The authors of the letter indicate that their request is a follow-up to a GAO report, issued on May 23, 2017, entitled “Emerging Infectious Diseases: Actions Needed to Address the Challenges of Responding to Zika Virus Disease Outbreaks.” In the report, the GAO notes that, “Modeling and simulation studies that accurately estimate the number of disease cases in a population or predict cases of a disease can improve planning and allocating scarce public health resources.”

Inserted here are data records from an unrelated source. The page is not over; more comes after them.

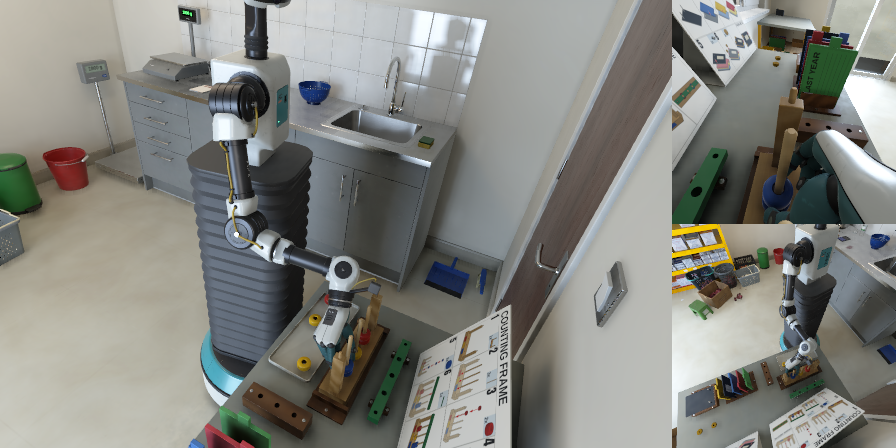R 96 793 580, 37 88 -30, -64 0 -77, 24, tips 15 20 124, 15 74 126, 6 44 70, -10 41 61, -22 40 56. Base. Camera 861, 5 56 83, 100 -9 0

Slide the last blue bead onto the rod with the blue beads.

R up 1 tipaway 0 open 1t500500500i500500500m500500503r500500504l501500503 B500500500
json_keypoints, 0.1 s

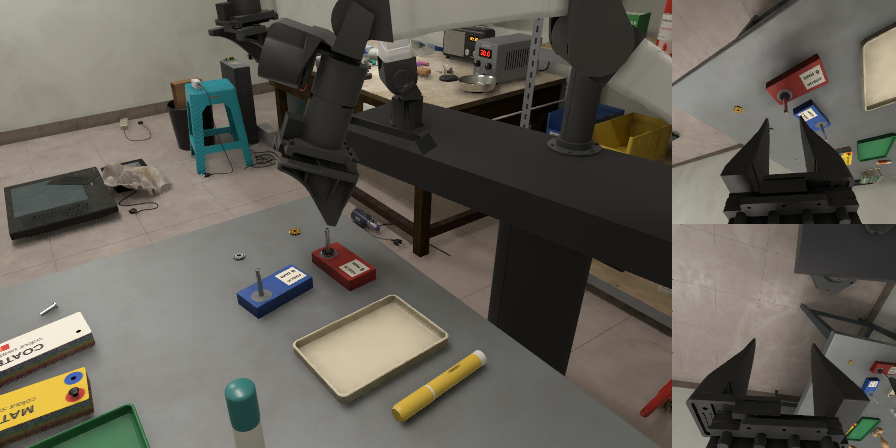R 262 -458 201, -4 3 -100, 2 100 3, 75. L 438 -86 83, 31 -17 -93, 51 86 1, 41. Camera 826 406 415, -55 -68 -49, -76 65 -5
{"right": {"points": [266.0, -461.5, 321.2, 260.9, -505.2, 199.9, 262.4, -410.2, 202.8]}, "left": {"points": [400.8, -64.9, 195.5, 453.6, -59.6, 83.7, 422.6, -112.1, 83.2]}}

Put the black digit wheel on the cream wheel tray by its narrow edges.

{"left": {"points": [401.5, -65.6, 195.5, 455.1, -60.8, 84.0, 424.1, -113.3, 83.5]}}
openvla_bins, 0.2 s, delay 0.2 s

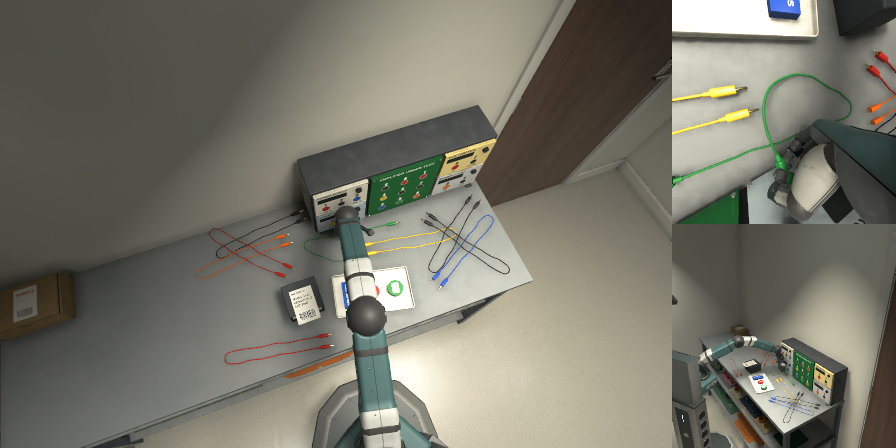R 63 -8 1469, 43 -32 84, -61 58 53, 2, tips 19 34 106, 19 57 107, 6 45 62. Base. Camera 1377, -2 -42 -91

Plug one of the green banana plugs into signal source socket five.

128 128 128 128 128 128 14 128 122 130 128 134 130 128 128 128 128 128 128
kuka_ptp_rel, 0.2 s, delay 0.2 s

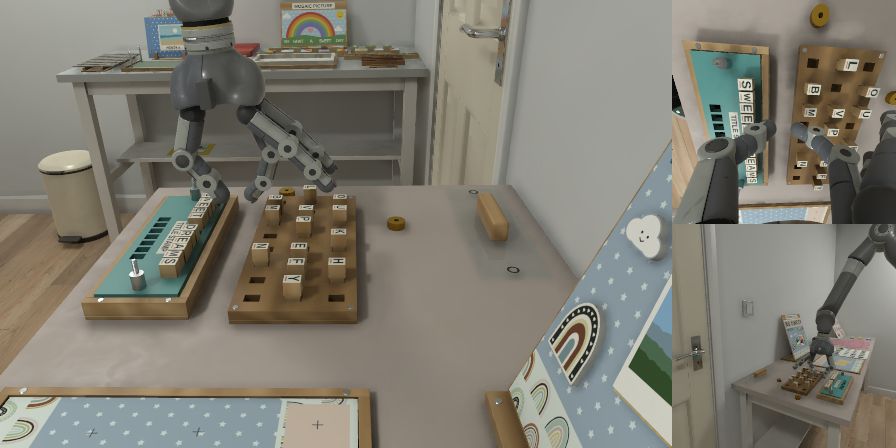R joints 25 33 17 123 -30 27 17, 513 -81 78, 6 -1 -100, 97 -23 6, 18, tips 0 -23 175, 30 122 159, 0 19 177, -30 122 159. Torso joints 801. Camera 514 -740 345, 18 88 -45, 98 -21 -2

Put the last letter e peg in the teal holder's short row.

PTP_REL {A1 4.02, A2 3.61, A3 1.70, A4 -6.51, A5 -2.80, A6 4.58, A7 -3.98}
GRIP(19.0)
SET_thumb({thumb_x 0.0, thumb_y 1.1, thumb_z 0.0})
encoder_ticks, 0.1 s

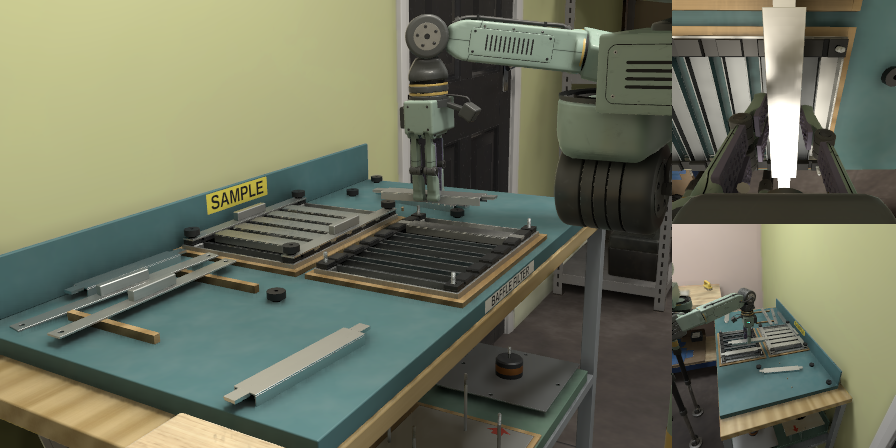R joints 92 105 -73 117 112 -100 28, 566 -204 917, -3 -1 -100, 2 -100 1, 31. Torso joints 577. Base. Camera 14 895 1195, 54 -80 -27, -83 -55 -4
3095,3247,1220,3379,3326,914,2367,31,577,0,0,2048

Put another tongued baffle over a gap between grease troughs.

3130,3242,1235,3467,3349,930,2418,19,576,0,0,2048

However, the same GAO report quotes another analysis, published in December 2016 in the Journal of Infectious Diseases (JID), that describes the barriers to implementing such data-based predictive models that exist at present. The authors of the JID paper highlight shortcomings in the available data supporting effective model development, the lack of understanding of the utility of currently validated predictive models, and the need for better understanding of the “science of disease emergence… [and] transmission.”

With these challenges in mind, the members of the US House of Representatives have requested that the GAO assess “to what extent, if any, federal agencies [have] used predictive models to inform planning or policy… [or] regulatory decisions related to medical countermeasure development [and] what role(s)… the federal government [has] in producing emerging infectious disease prediction models.” In addition, the House Energy and Commerce Committee members would like to know how “medical product sponsors” (ie, industry) have used modeling or simulation in product development and what steps, if any, various relevant federal agencies have taken, to date, to validate predictive models for infectious disease outbreaks.

Within the context of Zika virus, the GAO’s May report noted that, “CDC has not been able to predict how much the Zika virus will spread in the continental United States. CDC officials told us that there was no epidemiologic model that looked at both types of transmission together—sexual and mosquito-borne. In addition, there are several major assumptions that need to be made for descriptive and predictive modeling of the Zika virus, including the number of infections and the overall number of pregnant women. CDC officials told us that as of October 2016, many uncertainties remained for Zika virus modeling.”

Now, perhaps, some of those uncertainties will be addressed—with the muscle (and money) of Congress behind efforts to do so.

Brian P. Dunleavy is a medical writer and editor based in New York. His work has appeared in numerous healthcare-related publications. He is the former editor of Infectious Disease Special Edition.